Stuart - We monitor, if you like the bad guys, we monitor them on a permanent basis. We have to know what they're doing. We have to be one step ahead of the game. That's the hardest part of our industry is to know where they're going to go to next. So when you have something as large as "Anonymous", the hacktivist group, there's a couple of million people out to watch. There's no point in us going in with nice clean squeaky tools trying to test maybe test the Naked Scientists website when they're going to go in dirty and rough, and use it any way which about loose to actually get into your servers.
Chris - Have you come across any scary situations where you've gone in and actually said, "We're going to have to stop this right now because we have found you are so vulnerable. You're leakier from the Titanic"?
Stuart - We did a research paper recently. We were using Google searches and a year ago, we found millions of credit card details, full credit card details on the internet, as clear as you could see them. So we decided we'd run it again a year later just to see the state of the market and we were looking for personal details this time, how many organisations were leaking personal details of potential clients, and we have found some absolutely horrendous stuff there. One of the companies, we actually phoned them up and so, we've been doing this scan off the internet and it's just a simple Google search, and we're literally looking at a copy of someone's passport and his bank statement from 2011 and it was on a webserver, fully available, off the internet.
Chris - Now, what have you found in your quick scrutiny of our server? Are we leakier than the Titanic?
Stuart - Well, you'll be glad to know, you're not bad at all actually. One that you have got is something called SNMP. What SNMP basically is, it's an announcement of who you are on the internet. So, what this is actually telling me at the moment, so I can tell you the version of your operating system, I can say what your network card is, I can even tell you the maker of your computers or servers that this is sat on. I can tell you every process that's currently running off your server.
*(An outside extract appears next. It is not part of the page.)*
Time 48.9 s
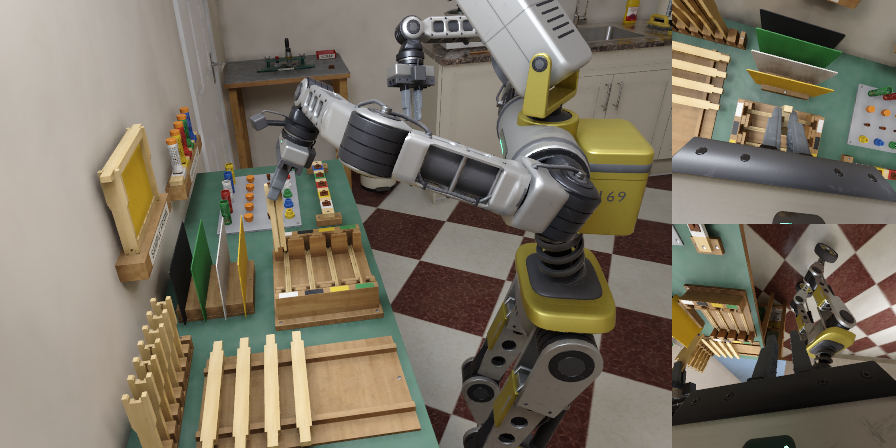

What else have I got in here... one of the web pages you've got on there has actually got an email address which I can also use as a contact by potentially phoning you up and say, "Hi, my name is..." and I can get back into your business from there. The trick is, how you now use it because obviously, I know a lot of information about Naked Scientists servers and its infrastructure. The trick is, what you now do with that information. That's where it stumps your - what I would say, the 90%, the people out there who are just playing with being a hacker. The more serious guys will know what to do with this information, that's where we would - if we're taking this scan onwards, we would then use that as a potential target for someone to gain access.